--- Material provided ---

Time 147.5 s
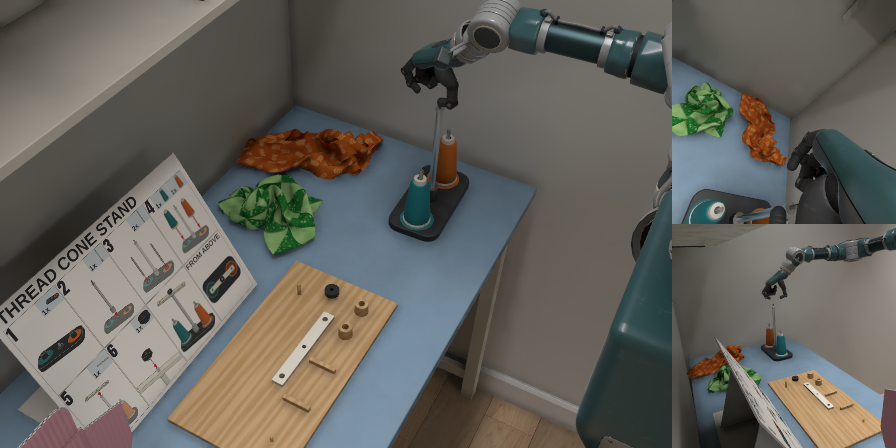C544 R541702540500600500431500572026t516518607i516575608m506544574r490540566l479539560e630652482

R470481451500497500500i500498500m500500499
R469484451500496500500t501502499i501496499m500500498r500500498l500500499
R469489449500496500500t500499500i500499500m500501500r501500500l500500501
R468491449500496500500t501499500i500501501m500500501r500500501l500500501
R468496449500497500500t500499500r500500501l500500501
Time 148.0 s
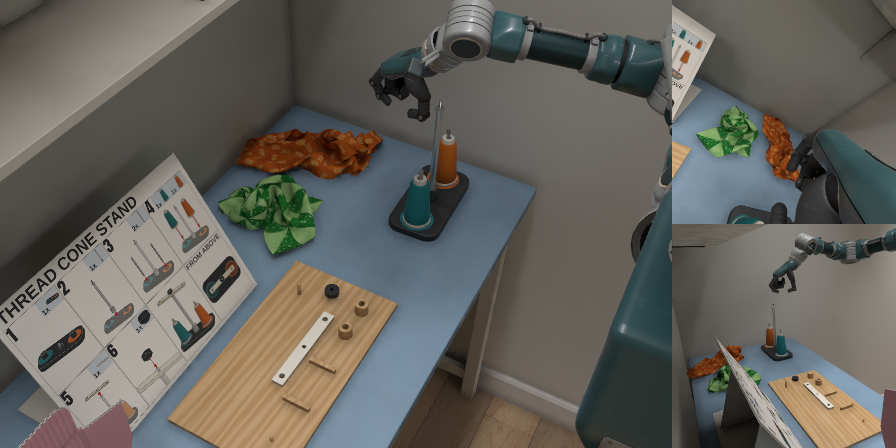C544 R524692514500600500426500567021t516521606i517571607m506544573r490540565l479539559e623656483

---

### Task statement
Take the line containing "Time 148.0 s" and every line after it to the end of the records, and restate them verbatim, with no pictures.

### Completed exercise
Time 148.0 s
C544 R524692514500600500426500567021t516521606i517571607m506544573r490540565l479539559e623656483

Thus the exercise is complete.